The above table shows that the area of language assessment that is most frequently tested is large-scale standardized testing, with 33% of the whole test items in the test papers examined. The second area that is given priority in TEFLEE is validity and reliability with 28% of all test items in the sample papers. Test design and development comes third in the number of test items that are allocated to it, with 23% of test items. The area that is least frequently tested is classroom testing and washback. Out of a total of ninety test items in the pool of items, only five relate to this area of LAL. Finally, one tenth of test items could not be assigned to any of the categories in the framework, forming a separate category called other.

Distribution of test items across the different modules indicate that the LAL test is not 'stakeholder-friendly' in the sense that it seems not to be based on the immediate needs of its stakeholders. We observe that the largest number of items go into LST, that part of the language assessment knowledge base that is barely immediately needed by classroom teachers, more so in countries with a centralized educational system where teachers are rarely, if ever, involved in large-scale testing. Had the test been based on a sound needs analysis of test takers, more items would have been allocated to language assessment in the classroom, criterion language testing, alternative assessments, and so on.

In terms of different schools of language testing, we find that all test items in the sample are founded on the classical testing theory. In fact, there is no one single item dealing with item response theory or Rasch models in the sample of tests reviewed. The importance of IRT in measurement cannot be overestimated given the fact that some scholars liken the centrality of Rasch models to measurement to that of quantum physics in the world of physics (McNamara 1998). As McNamara asserts, knowledge of the multi-faceted measurement "is now a standard part of the training of language testers" (2011, p. 436). Multiple arguments can be advanced against this zero space allocated to IRT. One is that probably test designers deem the IRT principles and procedures, which demand learners to be more computer and software-savvy, beyond the capability of candidates. The counter argument is that today's generation is indeed ways more digitally literate than us and such tacit assumptions about their inability to cope with the demands of IRT are at best, ill-founded.
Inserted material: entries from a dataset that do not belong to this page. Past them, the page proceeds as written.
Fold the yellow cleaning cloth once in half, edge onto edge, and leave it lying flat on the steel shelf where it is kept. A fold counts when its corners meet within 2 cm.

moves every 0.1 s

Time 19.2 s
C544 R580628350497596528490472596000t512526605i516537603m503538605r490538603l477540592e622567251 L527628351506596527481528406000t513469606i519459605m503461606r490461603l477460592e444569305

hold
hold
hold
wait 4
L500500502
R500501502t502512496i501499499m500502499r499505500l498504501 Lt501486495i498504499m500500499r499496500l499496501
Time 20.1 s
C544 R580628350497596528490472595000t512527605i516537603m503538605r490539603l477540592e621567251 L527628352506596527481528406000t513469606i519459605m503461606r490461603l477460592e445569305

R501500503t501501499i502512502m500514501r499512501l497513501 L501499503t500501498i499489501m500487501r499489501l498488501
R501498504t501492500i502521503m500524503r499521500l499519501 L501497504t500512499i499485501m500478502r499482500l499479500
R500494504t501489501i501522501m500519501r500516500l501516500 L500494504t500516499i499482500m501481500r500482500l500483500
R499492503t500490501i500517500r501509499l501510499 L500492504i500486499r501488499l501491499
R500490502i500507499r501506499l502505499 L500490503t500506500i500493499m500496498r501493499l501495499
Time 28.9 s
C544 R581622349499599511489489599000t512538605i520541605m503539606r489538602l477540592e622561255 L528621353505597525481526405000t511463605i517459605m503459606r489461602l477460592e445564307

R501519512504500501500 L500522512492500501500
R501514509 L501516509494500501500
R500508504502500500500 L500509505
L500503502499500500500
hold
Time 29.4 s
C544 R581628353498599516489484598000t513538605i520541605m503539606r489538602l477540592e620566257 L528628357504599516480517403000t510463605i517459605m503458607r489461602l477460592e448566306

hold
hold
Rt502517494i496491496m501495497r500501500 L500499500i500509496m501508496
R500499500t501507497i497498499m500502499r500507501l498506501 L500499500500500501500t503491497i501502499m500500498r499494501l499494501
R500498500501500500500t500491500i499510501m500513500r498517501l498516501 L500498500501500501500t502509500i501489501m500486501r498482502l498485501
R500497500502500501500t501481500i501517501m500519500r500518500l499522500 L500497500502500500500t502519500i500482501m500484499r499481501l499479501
Inbar-Lourie (2013b) recognizes that the ingredients in LAL are either generic, common to general education measurement, or language-specific. Analyzing the data of the current study from this standpoint, it was found that out of a total of 15 items of the LAL test only three addressed language-specific issues and the remaining 12 all could be on a general test of assessment literacy in other areas of education. The three language-specific items were about the components of communicative competence, cloze elide, and rating oral performance. What proportion of a LAL test should go to the generic ingredient and what share should be reserved for the language-specific part is an open question as no such consensus as to the appropriate weight of each of the modules exists in the literature yet. Much, of course, depends on the purpose, the population of test takers, their needs, and the local demands of the context of test use for a test to be stakeholder-friendly, as Brown 2008 puts it. Despite this lack of agreement on how the construct of LAL should be realized in each of its generic and language-specific components, we might still be on safe grounds to argue that allocating only one-fifth of a LAL test to those areas of LAL which relate exclusively to language assessment is a case of construct-underrepresentation.

Final remarks

The analysis of the LAL test we examined reveals that for its designers the knowledge base required in language assessment is psychometric in nature, mainly about high stakes tests with priority given to validity and reliability criteria, in their traditional semantics (see Hathcoat 2013), where a componential approach is taken toward test validity. This was evidenced with test items related to large scale standardized testing being the major concern in the examination.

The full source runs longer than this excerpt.